Fuel Subsidy: Labour institute’s D-G tasks FG, Labour on dialogue

Issa Aremu, the Director General of the Michael Imoudu National Institute for Labour Studies (MINILS), has called for continuous dialogue between organised labour and the Federal Government on the current petroleum subsidy impasse.

Speaking to journalists in Ilorin, the Kwara State capital, on Sunday, he said it has become important for dialogue to exist between labour, government, and other relevant stakeholders on this issue of deregulation.

He expressed a strong belief that through the exchange of facts, compromises, and negotiations, both parties would find a common ground for the inevitable reform of the petroleum downstream sector.

He noted that the sector unions, including PENGASSAN and NUPENG, have been pushing for this common ground for years.

Mastercard foundation, group plan $45m for vaccine production

Mastercard Foundation and the Institute Pasteur de Dakar have agreed to invest $45 million towards achieving vaccine manufacturing autonomy in Africa.

This was disclosed in a statement signed by both organisations, named “Manufacturing in Africa for Disease Immunisation and Building Autonomy,” aimed at building competence and capacity and establishing a world-class workforce that will support vaccine manufacturing on the continent.

Dr. Jean Kaseya, the Director-General of the Africa CDC, said that “between 9,000 and 14,000 full-time employees will be needed across vaccine manufacturing and research roles across Africa by 2040.”

Both organisations said the training will enable them to equip talented young people, particularly young women, with specialised skills in vaccine research, manufacturing, production, and distribution.
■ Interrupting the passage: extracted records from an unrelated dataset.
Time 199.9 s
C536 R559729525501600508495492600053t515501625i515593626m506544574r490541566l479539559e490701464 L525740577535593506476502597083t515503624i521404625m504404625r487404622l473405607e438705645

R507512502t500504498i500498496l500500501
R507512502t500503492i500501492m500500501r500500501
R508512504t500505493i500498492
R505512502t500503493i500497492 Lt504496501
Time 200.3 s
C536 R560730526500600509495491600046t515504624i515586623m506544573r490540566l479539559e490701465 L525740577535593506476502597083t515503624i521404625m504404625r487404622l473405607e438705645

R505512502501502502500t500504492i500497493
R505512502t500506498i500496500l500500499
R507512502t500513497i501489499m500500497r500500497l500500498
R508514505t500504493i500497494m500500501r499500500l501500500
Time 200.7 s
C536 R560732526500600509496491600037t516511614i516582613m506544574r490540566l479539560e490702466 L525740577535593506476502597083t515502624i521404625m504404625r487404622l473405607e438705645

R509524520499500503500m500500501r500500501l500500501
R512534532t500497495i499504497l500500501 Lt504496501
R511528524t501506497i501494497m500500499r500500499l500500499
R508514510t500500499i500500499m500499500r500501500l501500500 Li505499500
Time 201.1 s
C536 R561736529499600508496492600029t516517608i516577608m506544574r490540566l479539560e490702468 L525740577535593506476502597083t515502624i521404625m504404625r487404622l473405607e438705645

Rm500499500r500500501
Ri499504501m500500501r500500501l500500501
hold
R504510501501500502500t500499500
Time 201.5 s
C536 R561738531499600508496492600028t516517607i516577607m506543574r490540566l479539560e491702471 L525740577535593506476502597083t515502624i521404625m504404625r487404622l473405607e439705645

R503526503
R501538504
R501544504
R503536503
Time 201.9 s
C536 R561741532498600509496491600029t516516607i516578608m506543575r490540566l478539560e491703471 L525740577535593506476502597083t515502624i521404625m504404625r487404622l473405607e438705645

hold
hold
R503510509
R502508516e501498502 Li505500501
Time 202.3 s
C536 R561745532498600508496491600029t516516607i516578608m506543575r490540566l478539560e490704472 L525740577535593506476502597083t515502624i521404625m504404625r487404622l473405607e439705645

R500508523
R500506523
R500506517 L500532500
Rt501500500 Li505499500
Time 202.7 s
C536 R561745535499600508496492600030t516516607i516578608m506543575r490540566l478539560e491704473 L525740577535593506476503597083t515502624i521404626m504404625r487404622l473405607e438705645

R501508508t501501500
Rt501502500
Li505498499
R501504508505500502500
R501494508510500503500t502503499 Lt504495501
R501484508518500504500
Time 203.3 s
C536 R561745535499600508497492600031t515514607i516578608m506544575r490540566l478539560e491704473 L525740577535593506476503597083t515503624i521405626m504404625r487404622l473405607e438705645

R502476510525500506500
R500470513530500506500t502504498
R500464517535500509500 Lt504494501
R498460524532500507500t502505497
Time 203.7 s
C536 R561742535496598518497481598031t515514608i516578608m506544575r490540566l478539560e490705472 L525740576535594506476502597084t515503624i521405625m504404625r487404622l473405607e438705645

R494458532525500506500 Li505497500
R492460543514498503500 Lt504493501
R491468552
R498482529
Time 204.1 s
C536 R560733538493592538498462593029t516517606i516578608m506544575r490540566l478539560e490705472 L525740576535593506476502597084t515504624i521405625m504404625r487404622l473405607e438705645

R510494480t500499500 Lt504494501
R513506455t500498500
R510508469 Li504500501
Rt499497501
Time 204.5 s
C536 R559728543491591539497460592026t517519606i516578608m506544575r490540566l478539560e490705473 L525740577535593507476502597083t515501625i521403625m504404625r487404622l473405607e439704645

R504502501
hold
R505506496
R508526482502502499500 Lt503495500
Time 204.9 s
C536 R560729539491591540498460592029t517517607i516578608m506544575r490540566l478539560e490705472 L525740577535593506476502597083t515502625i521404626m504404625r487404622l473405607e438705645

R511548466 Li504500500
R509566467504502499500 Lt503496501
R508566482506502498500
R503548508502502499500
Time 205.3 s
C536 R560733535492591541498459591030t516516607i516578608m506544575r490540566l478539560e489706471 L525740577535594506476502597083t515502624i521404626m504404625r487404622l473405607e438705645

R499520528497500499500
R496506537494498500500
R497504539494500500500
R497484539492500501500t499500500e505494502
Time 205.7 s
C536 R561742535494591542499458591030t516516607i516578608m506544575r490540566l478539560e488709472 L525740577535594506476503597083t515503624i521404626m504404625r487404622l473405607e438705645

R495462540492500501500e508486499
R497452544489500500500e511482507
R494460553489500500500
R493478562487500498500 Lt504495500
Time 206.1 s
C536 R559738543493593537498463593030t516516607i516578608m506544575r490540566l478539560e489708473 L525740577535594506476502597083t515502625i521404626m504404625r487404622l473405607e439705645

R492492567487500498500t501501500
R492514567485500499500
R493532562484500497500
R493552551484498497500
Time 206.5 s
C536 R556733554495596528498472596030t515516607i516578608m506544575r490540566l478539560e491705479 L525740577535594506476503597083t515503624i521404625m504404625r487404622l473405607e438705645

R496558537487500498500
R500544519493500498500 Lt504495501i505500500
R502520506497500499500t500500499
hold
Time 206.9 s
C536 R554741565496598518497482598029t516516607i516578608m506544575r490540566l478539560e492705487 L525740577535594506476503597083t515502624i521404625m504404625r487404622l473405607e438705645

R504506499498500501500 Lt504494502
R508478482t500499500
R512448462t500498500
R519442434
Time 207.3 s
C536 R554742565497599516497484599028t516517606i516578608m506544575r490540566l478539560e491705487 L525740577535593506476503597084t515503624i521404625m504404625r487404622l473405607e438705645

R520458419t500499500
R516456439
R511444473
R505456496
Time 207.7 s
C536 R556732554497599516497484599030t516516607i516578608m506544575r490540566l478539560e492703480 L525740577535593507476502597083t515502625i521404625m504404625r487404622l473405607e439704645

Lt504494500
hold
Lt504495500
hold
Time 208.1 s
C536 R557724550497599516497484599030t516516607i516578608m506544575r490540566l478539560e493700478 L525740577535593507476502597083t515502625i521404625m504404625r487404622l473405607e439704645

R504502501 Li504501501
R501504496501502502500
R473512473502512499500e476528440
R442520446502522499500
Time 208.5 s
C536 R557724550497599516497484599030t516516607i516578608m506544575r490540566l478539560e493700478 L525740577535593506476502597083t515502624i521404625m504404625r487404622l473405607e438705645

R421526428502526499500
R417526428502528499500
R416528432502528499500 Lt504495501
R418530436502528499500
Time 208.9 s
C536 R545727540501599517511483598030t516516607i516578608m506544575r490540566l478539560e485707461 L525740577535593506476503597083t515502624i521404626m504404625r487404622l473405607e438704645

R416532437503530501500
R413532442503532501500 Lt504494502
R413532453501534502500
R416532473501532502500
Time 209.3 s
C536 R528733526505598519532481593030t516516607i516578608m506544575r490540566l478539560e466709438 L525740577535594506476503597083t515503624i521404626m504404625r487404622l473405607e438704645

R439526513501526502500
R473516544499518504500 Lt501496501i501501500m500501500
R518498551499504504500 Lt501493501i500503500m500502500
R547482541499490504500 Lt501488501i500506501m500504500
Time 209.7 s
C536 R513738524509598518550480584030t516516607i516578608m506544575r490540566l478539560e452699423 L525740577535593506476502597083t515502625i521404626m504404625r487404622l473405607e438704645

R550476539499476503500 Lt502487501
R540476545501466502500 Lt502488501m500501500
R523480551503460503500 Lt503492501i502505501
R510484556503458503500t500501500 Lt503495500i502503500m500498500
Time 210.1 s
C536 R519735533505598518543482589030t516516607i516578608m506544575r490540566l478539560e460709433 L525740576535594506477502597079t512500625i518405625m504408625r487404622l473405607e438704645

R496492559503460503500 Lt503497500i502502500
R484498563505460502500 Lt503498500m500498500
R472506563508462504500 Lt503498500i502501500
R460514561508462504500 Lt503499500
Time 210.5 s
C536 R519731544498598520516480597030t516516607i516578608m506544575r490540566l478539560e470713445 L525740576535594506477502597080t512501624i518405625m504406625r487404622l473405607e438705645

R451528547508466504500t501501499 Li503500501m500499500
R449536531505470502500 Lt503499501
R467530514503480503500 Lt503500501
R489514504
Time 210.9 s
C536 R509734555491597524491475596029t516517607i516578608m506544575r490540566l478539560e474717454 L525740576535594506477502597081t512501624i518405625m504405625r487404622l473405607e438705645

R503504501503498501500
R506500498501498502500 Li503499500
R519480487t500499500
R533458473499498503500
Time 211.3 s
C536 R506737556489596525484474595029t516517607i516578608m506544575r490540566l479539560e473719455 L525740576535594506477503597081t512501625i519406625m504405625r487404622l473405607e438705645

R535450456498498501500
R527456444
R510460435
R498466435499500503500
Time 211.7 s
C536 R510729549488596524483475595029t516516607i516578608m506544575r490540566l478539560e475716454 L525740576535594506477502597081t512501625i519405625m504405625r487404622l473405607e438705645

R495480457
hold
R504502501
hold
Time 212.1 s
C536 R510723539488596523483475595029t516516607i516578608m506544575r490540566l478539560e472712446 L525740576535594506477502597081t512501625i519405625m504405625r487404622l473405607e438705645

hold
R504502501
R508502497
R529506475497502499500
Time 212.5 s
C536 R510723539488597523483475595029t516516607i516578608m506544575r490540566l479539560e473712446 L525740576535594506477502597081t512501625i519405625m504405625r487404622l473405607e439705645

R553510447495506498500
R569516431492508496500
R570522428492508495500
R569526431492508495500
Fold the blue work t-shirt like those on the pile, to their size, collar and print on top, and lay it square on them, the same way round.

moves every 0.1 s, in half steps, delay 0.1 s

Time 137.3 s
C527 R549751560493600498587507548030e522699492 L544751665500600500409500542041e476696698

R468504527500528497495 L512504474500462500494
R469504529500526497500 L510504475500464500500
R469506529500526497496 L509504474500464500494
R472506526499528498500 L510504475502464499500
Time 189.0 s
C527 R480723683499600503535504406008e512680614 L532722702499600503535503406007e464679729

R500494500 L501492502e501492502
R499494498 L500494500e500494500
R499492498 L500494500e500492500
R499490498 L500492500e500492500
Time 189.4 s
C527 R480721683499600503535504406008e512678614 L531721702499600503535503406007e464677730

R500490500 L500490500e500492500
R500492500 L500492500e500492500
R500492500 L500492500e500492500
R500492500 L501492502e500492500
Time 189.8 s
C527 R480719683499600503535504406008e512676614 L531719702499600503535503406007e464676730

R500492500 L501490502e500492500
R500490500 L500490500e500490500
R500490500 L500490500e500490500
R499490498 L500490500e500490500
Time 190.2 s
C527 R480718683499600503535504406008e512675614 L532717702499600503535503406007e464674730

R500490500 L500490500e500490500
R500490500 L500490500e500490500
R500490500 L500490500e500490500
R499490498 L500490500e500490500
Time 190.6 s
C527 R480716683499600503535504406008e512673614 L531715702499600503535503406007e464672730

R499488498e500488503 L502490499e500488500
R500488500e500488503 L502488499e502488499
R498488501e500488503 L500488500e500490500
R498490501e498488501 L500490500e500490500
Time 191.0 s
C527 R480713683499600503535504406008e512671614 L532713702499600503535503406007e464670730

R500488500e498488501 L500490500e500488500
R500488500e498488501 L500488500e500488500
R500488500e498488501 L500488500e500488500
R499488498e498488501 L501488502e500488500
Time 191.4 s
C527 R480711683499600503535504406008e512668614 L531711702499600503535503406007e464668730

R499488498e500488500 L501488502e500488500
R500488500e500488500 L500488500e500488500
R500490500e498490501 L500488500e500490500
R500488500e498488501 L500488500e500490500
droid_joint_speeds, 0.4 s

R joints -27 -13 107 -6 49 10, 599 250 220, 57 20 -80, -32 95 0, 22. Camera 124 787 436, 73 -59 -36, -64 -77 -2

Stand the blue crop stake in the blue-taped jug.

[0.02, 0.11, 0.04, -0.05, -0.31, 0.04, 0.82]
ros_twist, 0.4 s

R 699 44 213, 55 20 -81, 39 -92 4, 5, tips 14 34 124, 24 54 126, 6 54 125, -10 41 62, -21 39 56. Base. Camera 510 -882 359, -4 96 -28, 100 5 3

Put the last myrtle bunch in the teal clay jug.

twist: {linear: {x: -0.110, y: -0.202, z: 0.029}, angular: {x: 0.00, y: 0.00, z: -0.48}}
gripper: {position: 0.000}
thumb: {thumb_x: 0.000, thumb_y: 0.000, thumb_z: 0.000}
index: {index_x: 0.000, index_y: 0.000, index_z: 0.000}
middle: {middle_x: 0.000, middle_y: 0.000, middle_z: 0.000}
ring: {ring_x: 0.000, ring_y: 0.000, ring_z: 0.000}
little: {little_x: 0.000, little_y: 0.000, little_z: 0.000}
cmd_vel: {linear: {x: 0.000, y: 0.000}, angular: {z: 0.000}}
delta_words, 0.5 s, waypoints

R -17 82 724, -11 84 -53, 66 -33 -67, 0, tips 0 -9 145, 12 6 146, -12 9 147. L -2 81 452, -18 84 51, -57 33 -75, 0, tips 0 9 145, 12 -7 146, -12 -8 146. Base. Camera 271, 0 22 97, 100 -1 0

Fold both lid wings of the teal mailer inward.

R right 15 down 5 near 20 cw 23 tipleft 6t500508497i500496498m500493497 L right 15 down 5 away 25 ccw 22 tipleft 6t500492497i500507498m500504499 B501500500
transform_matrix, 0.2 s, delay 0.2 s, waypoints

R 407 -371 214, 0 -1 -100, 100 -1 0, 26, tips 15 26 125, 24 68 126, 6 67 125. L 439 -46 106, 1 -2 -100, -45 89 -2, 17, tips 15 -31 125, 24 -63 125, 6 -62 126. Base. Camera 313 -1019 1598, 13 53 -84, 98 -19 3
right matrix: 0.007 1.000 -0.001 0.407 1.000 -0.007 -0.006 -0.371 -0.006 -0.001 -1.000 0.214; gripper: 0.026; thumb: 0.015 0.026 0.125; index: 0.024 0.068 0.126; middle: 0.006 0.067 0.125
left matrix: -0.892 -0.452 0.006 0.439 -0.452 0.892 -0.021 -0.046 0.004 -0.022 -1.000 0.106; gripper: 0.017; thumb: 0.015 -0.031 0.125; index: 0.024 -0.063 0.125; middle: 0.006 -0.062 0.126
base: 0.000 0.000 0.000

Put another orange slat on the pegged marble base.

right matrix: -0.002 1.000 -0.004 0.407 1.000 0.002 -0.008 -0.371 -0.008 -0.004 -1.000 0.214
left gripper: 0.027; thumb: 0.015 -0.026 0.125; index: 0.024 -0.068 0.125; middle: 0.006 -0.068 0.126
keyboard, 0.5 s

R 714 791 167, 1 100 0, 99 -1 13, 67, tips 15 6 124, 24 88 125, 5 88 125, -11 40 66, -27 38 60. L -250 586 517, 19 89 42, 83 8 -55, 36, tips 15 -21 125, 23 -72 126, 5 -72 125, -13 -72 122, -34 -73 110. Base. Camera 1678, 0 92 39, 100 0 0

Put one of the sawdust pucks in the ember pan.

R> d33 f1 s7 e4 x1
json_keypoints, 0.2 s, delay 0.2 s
Oil jumps 2% on Saudi plan to cut more output from July

Oil prices spiked by more than $1 or 2 percent on brands of crude on Monday after the biggest exporter, Saudi Arabia, promised to cut production by another 1 million barrels per day starting in July.

This cut is expected to bring the country’s total production to around 9 million barrels per day as of next month.

As a result of this announcement, Brent crude futures traded at $77.64 a barrel, up $1.51, or 2 percent, at 0014 GMT after earlier hitting a session high of $78.73 a barrel.

U.S. West Texas Intermediate crude climbed $1.41, or 2 percent, to $73.15 a barrel after touching an intraday high of $75.06 a barrel.

The gains came after the Saudi energy ministry said on Sunday its output would drop to 9 million barrels per day (bpd) in July from around 10 million bpd in May, the kingdom’s biggest reduction in years.